11.23.2011

Who Says An Artist Needs to Suffer? (and giving thanks)


I have had this postcard since I was in high school. It has followed me through art school, through my early career and life in Atlanta, and now over thirty years since I bought it, it lives on the cork-board in my home/office in Seattle.

When I first bought it, I looked at the woman artist sitting on that stool. She seemed old to me. Now she seems young. I loved the butler and the maid and harbored a fairy-tale-like fantasy that someday I would have a huge loft in Soho and servants to help so that I could just create.

(pardon me, I'm rolling on the floor, laughing)

Noooo... that didn't happen. I do everything myself: cook, clean, shop, weed, take care of two homes, an elderly father, and stepsons, one who is currently back in residence and causing enormous stress. The cat seems easy, so she is no burden, and my husband is my helpmate and my fellow inmate during the rocky times and the good times. And I work. I write, I concept, I illustrate, I promote, I live and breathe books.

I just finished the first draft of a new Middle Grade novel using National Novel Writing Month, also known as NaNoWriMo as my deadline. I wrote just over 50,000 words in twenty-two days, which worked out to 210 manuscript pages. I wrote early in the morning each of those twenty-two days until about 2pm, and then quit to go do grocery shopping, cook, clean, and deal with any fires that needed to be put out. 

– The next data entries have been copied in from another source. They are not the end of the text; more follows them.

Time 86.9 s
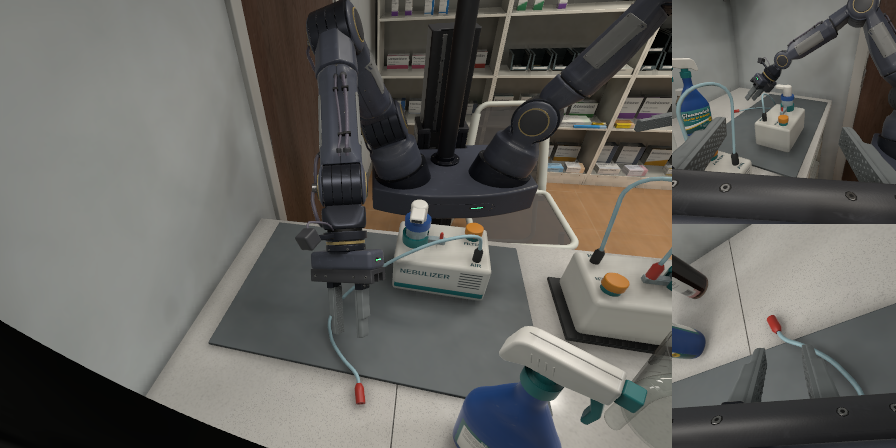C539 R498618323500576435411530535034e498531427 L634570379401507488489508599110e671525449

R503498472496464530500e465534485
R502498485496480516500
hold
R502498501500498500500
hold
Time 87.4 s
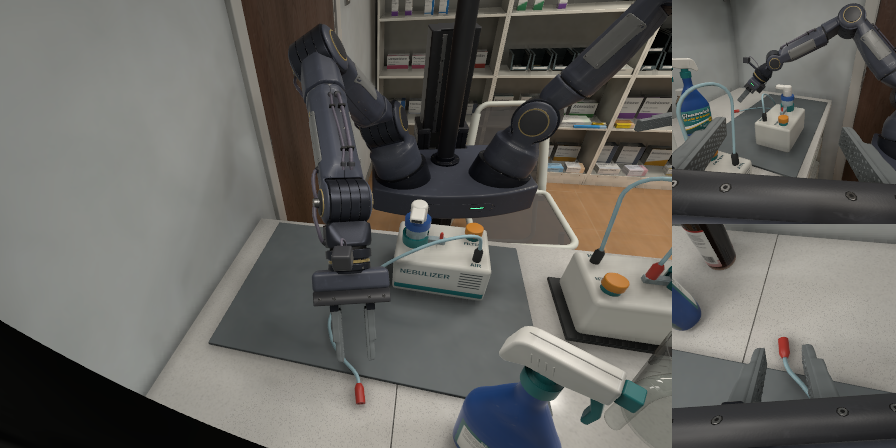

That three-plus weeks of writing kept me sane. I told friends that my fictional life was better than reality, and it was true. My characters were nicer company than certain family members who shall go nameless. My writing filled me with a sense of accomplishment and a sense of hope. 

There are times when I have believed that you do need to suffer for your art. My dear friend, artist Woodleigh Hubbard once told me, "Nina, you are like an oyster. You can only create the pearl when you are irritated."Maybe she's right. But sometimes I think I need to revise my definition of suffering. We all have to deal with our share of tragedy and pain. You can chose to complain about it, or you can chose to use it as a motivator to improve on all levels. 

As the Thanksgiving holiday approaches, I must say that I am thankful for my suffering. It has taught me a lot. I think I am a better, more empathetic person for it, and I think it has given my work a richer texture. No, it has not made me rich from a financial standpoint, but I feel rich because of what I treasure most: my loving husband, my amazing friends, this beautiful world, and the chance to speak my mind and share my talents. I am thankful for all that and more. 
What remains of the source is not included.